Since we now have CUDA support in ivalue::Future, should this synchronization work be done by ivalue::Future instead? cc @lw

completely agree.

BTW, we used to do some other things in synchronize() (e.g. copying tensors), however seems like now all derived versions of synchronize() match ivalue::Future::synchronizeWithCurrentStreams()

The plan is to deprecate work API in 1.10, so we don't have any more versions of synchronize() and then use
ivalue::Future::synchronizeWithCurrentStreams() directly.

cc @lw

mrshenli · 2021-05-09T20:11:07Z

torch/lib/c10d/ProcessGroupGloo.cpp

+
+void ProcessGroupGloo::AsyncWork::finishWorkGlooError(std::exception_ptr eptr) {
+  future_->setError(eptr);
+  finish(eptr);


similarly, since ivalue::Future has similar concepts and states for completed_ / exception_, shall we just use that instead? cc @lw

we exposed completed_ and exception_ as protected members of ProcessGroup::Work, so potentially they can be referred to by 3rd parties. Let's make deprecation announcement for 1.10 and then it'd be easier to make better Work/Future merge which can also include CUDA synchronization.

let's add a tracking issue for this as well.

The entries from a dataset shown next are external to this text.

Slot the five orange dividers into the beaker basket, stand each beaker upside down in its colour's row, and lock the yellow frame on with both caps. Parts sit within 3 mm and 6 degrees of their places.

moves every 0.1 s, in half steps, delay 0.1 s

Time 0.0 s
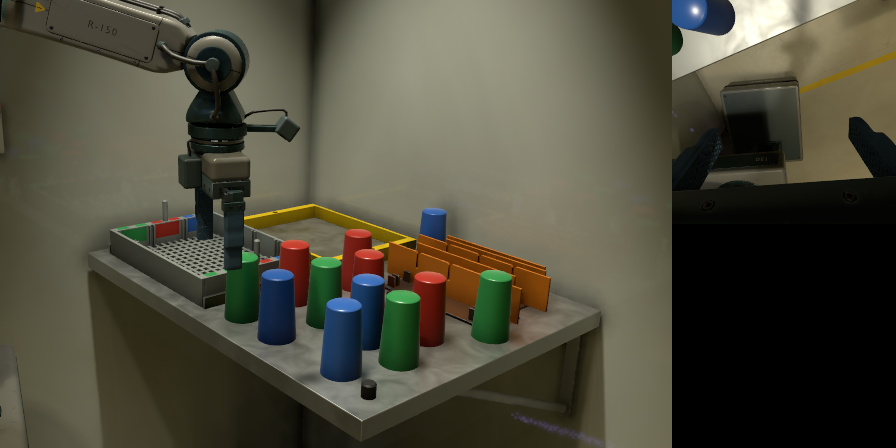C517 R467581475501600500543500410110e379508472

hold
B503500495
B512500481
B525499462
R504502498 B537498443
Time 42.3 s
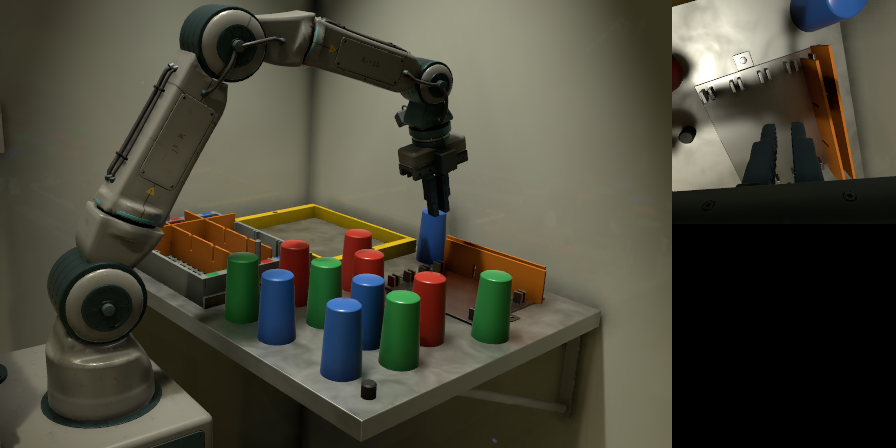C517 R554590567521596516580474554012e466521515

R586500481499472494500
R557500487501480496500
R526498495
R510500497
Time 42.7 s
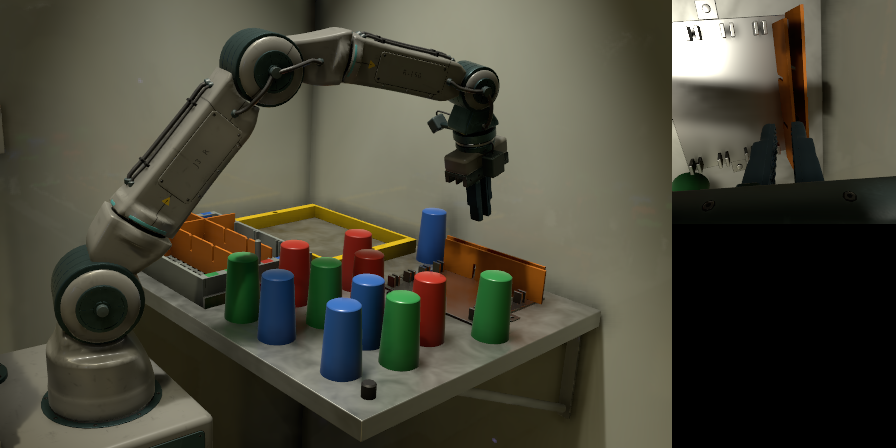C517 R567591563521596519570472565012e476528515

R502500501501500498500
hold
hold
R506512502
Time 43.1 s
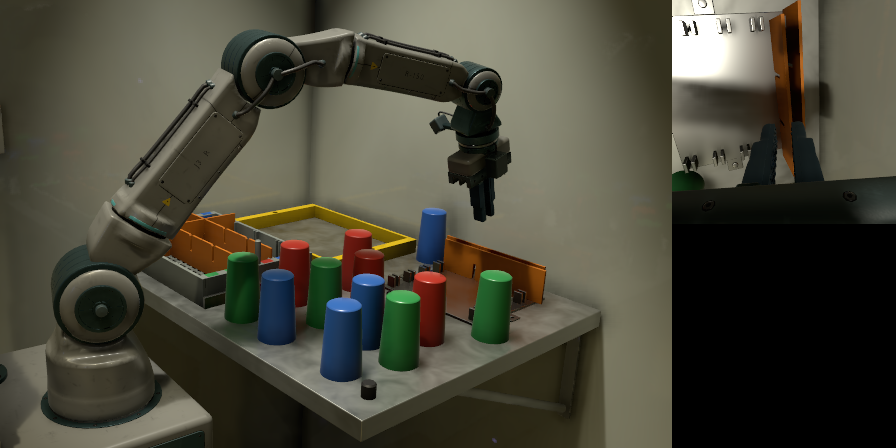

I don't get it: how can third-parties access the completed_ and exception_ fields? If they are protected it means they can only be accessed by subclasses, but I don't see the point of users subclassing Work: even if they did, ProcessGroupGloo would still return its own classes, and not the user ones, so what does one gain? Moreover, the trailing underscore in the fields names is C++'s "convention" for private fields. All in all, I don't think we should worry about users depending on it.

I agree with Shen that now, effectively, we're doing the same thing twice within Work: we have two ways to mark completion (Work's own one, and the one within Future), etc. One way to go about it is to redefine Work so that it just "forwards" each of its methods to the Future it holds (e.g., Work::wait() basically just calls this->future_->wait()).

@lw

I don't get it: how can third-parties access the completed_ and exception_ fields? If they are protected it means they can only be accessed by subclasses, but I don't see the point of users subclassing Work: even if they did, ProcessGroupGloo would still return its own classes, and not the user ones, so what does one gain?

MPI/GLOO subclass Work, same way 3rd party implementers can also subclass Work and use completed_ and exception_?

ProcessGroupGloo ProcessGroupMPI Work subclasses use (and 3rd party can) PG::Work's completed_ and exception_, so if we remove them 3rd party Work classes will break.

Moreover, the trailing underscore in the fields names is C++'s "convention" for private fields.

I thought trailing underscore just means it's a member, not necessarily private?

All in all, I don't think we should worry about users depending on it.

I think you are right, but it's good to be cautious.

I agree with Shen that now, effectively, we're doing the same thing twice within Work: we have two ways to mark completion (Work's own one, and the one within Future), etc. One way to go about it is to redefine Work so that it just "forwards" each of its methods to the Future it holds (e.g., Work::wait() basically just calls this->future_->wait()).

the plan is to remove fields from PG::Work and replace it a future. Note that right now, MPI and GLOO subclasses hold a future.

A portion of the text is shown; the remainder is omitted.